A real menace. More of these fighters have slipped into Kashmir than first thought
Rahul Pandita Rahul Pandita | 30 May, 2009
A real menace, more of these fighters have slipped into Kashmir than first thought
When the police arrested Babar Waseem Wardug in Kupwara along the Line of Control (LoC) in Kashmir, he had been separated from his group. His feet had swollen because of incessant walking through snow, and his fingernails had turned blue from the cold. After all, he’d travelled a long way to cross over to Kashmir to launch fidayeen attacks during India’s polls.
Wardug is just 17, and the fact that he comes from Pakistan’s tribal area of Bajaur has worried the security forces in Kashmir. He has told the police that there were nine other men with him who are now in Kashmir somewhere, waiting for a chance to wreak havoc. Also, that there were 30 other men who had crossed over via some other passage, even as others waited across the border for their turn. Wardug and most others in his group are from the Taliban.
The police brass has specific information that these Taliban men have entered the valley with the help of Hizbul Mujahideen, the dreaded terrorist organisation that is mostly Kashmiri. “Had they come on their own, we would not have worried so much,” a senior police officer tells Open. “But the fact that they have Hizbul support means trouble, since Hizbul already has its network in place inside Kashmir,” he says, adding that at least seven of the men who have crossed over are Kashmiri militants from the Hizbul training camp in Pakistan-occupied Kashmir.
According to a top intelligence officer, the Taliban leadership had approached both Lashkar and Hizbul for support in sending armed men across. “But the Lashkar refused since it has ideological differences with Taliban,” he says. In the last week of February, the Taliban is believed to have approached the Hizbul chief, Syed Salahuddin, and he was asked to ‘fall in line’; and on 3 April, the Lashkar chief, Hafiz Mohammed Saeed is said to have lashed out at the Hizbul in Lahore for towing the Taliban line.
Wardug is from Bara Malakand area of Bajaur and only speaks Pushto and some Urdu. From a very poor family, he was working in Islamabad as a labourer when militants motivated him to join their ‘jihadi’ ranks by showing him videos of alleged atrocities committed by the Indian Army in Kashmir. He was trained at Manshera in Pakistan before being sent across.
“It took them three days to reach the LoC and three more to cross over,” says a police officer who interrogated Wardug. Along with arms and ammunition, Indian SIM cards for mobile phones (their handler had a radio set as well as satellite phone), they were loaded with fried chicken, pickle and honey; and an almost Hannibalian sense of misguided mission. They would sleep during the day and walk all night, trudging their icy way along. The Macchel area in Kupwara from where they crossed over is fenced. But it was snowed under.

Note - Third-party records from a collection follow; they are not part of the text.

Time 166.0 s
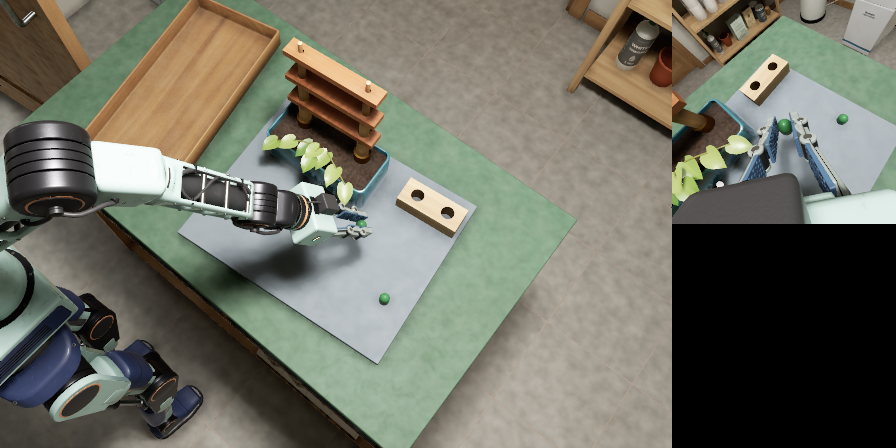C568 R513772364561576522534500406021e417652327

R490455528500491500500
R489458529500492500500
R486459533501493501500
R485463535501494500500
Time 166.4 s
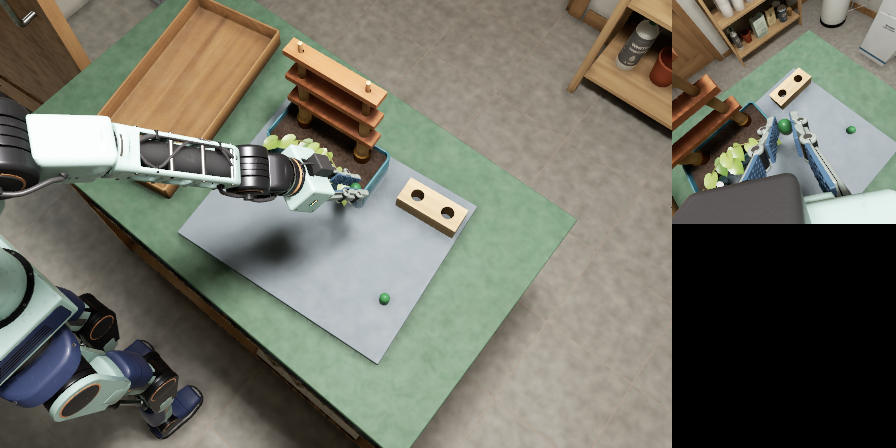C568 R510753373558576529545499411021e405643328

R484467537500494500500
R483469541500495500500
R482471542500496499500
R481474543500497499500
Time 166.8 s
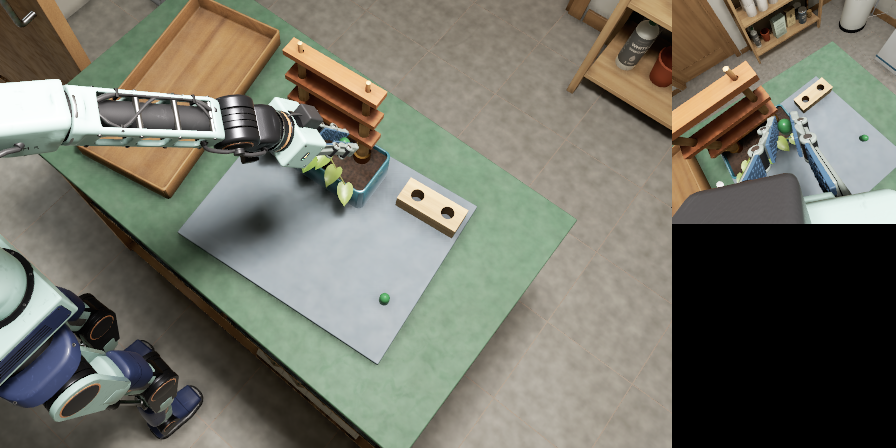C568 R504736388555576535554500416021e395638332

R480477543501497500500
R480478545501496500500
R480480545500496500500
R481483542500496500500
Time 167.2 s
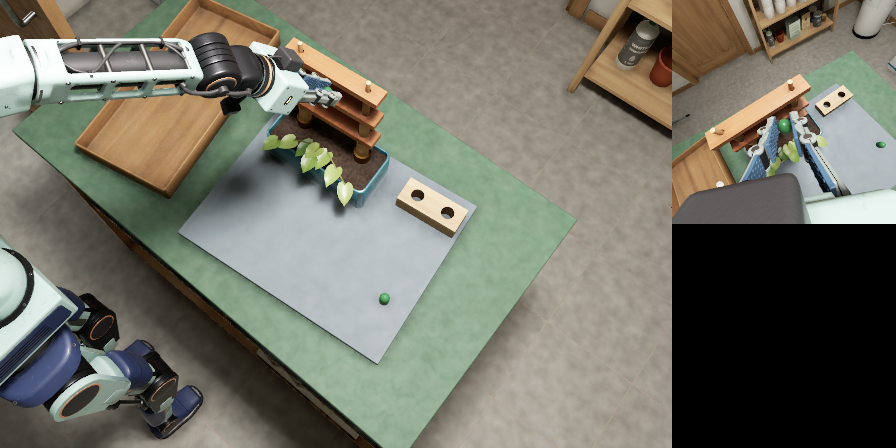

Infiltration around this time is rather unusual, according to a senior army officer who is currently serving along the LoC. “And even if it happens, it has never happened [before] in groups larger than eight or nine people. But this time, their strategy seems to be different,” he remarks.
The police, meanwhile, is peeved at the Army for its allegedly ineffective response to its intelligence leads on infiltration. “We had provided the Army with dates and identified the areas from where the militants would sneak in,” a senior police officer claims. That the infiltrators should be taken head on was a decision taken at a high-level meeting on 6 April attended by senior police officers and the Brigadier-General-Staff of the Army’s 15 Corps.
The police also claims to have supplied the Army with evidence (extracted from a Hizbul guide arrested recently) of a group of 28 Taliban fighters who had managed to cross over from the Gurez sector. “At first the Army denied it, but later they were provided with proof which they could not deny,” says the officer.
That LoC vigilance needs beefing up is not in doubt. Over the last two weeks, 17 terrorists and eight army soldiers have died in gun battles. A night before the high-level meeting in Srinagar, two Army soldiers and a terrorist died in a fierce battle between a joint group of the army and the police’s Special Operations Group, and intruders in the Maidanpora forest of the Kupwara sector.
On heightened alert now, the security forces are combing the Lolab area along the LoC for infiltrators. Police sources believe that apart from trying to thwart peaceful voting in the valley during the forthcoming Lok Sabha election, the Taliban cadre’s mandate is to alter the social setup of Kashmir in favour of stringent Sharia laws that have already cast such a shocking shroud of severity over Pakistan’s Swat valley.
“We will try to annihilate the Taliban cadre in the border areas only,” says another police officer of the Special Operations Group. “But if some of them manage to reach Srinagar, it would be disastrous.” He can say that again.